There are about seventy eager kids with about six camp leaders. And, when Ruby Red whistles with her fingers, the entire gym freezes into their favorite animal pose.

“Granite Harbor scientists! We have a special guest this morning. Take your seats on your dots, and we’ll get started.”

Several kids, about eight and nine, rush to Ryan.

“Warden Taylor, what happened? Why do you have that black thing on?” one kid with no front teeth asks, glasses sitting on the bridge of his nose. His eyes appear larger than they actually are.

Carefully, Ryan gets down on one knee to talk to him. “I had a run-in with a bear.”

If the kid’s eyes could grow any bigger, they would. They’re huge now. The children’s mouths are open as they stare at Ryan.

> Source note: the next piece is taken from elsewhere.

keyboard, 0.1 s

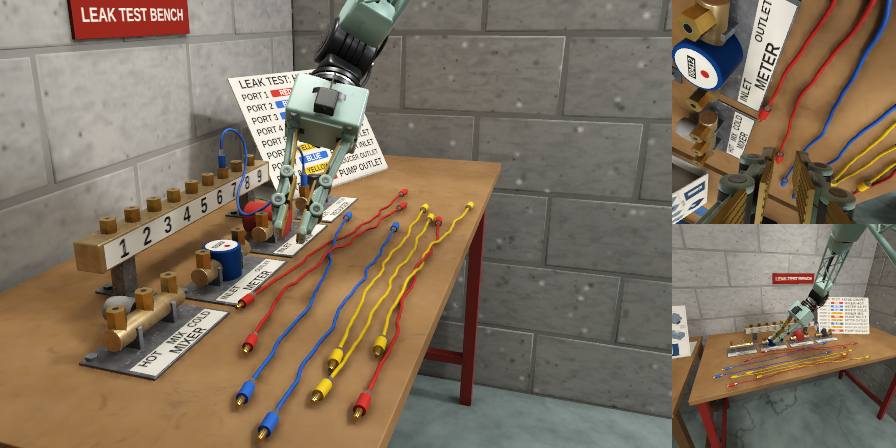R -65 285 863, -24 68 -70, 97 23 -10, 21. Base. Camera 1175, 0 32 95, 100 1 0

“You fought a bear?” one asks.

“Not really. I hit one with my truck on accident. He was a pretty big bear.” Ryan shows the height and width of the moose with his hands. “Unfortunately, the moose didn’t make it.”

“My name is Blake. What do you mean, he didn’t make it?” the smallest of the crowd of kids asks.

“He passed away, Blake.”

“He went to sleep?” Blake blinks.

“No, he died.”

“The moose died?” he repeats.

“Yes.”

“And you didn’t die.” Blake reaches out and touches Ryan’s good arm to confirm. “You’re still warm.” He stares at Ryan. “My uncle Lee died in Megunticook Lake.” He’s matter-of-fact. “His body was co-old. I got to touch it.”

Ryan nods. “I remember.”

“My mom says he was an asshole.”

“Okay, campers”—Ruby walks up behind us—“time to get started.”